The band are fierce here. They play like this could be their last show. It’s not how anyone wanted it to end. Guided by Voices thrive on crowd reaction. Pollard has a little bit of a stand-up comedian in him and he likes to mouth off to the crowd here and there. Watching the band play to an empty room, except for a camera crew and a few friends (you can hear ’em hollerin’ in the background a couple of times here), you don’t get that. Also, you can’t blame the band for this. That’s just how it is now.
Meanwhile, Guided by Voices make up for what’s missing with real energy. This is not a phone-in. It’s a blistering performance, full of new songs and classics. It’s the sound of a band who WANT to perform. Their noise is raw electricity, loud and dangerous.
And the optimism in Pollard’s songs carries me through it and eases me back into the real world after the show is over. We’re all gonna be okay. I think so, at least. I hope so.

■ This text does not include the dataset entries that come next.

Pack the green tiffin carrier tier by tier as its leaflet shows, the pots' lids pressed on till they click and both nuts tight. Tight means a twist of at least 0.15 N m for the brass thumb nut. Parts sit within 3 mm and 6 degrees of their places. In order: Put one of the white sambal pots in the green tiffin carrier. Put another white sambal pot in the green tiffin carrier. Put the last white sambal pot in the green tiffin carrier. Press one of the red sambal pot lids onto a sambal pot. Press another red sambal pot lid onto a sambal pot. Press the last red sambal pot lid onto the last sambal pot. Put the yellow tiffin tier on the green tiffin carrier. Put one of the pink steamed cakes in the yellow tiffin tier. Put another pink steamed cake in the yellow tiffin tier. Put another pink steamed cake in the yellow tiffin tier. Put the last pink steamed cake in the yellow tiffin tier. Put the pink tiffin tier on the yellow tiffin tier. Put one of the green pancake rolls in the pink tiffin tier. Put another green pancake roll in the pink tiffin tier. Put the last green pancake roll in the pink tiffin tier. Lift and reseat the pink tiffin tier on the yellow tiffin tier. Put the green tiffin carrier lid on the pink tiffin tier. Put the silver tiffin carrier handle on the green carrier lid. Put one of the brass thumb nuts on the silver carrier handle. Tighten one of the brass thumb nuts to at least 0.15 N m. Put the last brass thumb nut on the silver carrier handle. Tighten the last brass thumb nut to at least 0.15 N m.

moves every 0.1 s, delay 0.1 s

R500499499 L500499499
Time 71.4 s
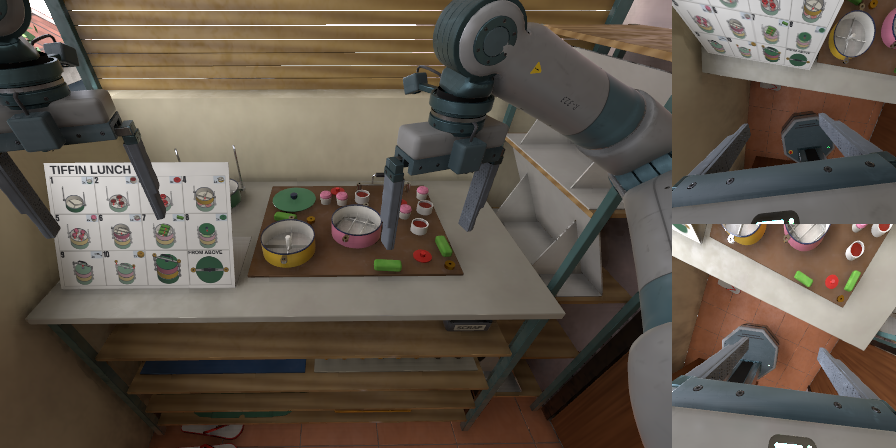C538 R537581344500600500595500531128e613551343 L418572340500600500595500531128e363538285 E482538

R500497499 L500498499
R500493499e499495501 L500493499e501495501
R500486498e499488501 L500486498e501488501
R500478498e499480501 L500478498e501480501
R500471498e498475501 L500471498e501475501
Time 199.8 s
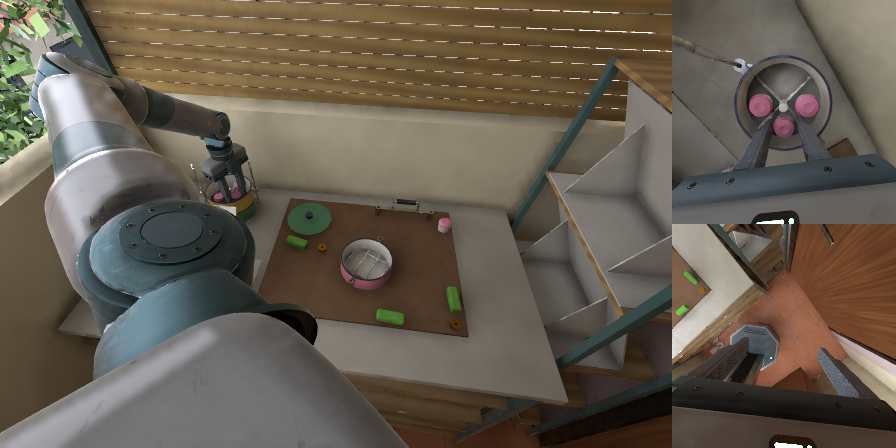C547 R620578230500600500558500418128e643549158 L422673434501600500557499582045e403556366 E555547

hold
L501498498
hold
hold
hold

Favorite setlist surprise: “Moses on a Snail”, the mean-eyed title track from Pollard’s 2010 solo album of the same name. It’s a heavy motherfucker, exploding toward the end into a big arena guitar solo, but this band throws it over their shoulder and carries it easily.
This set is streaming 24 hours a day at Noonchorus.com from July 17 to July 21. I paid $30 and I don’t regret a penny. I would’ve paid more. I needed this. An audio download is forthcoming, I’ve heard, when the stream goes down.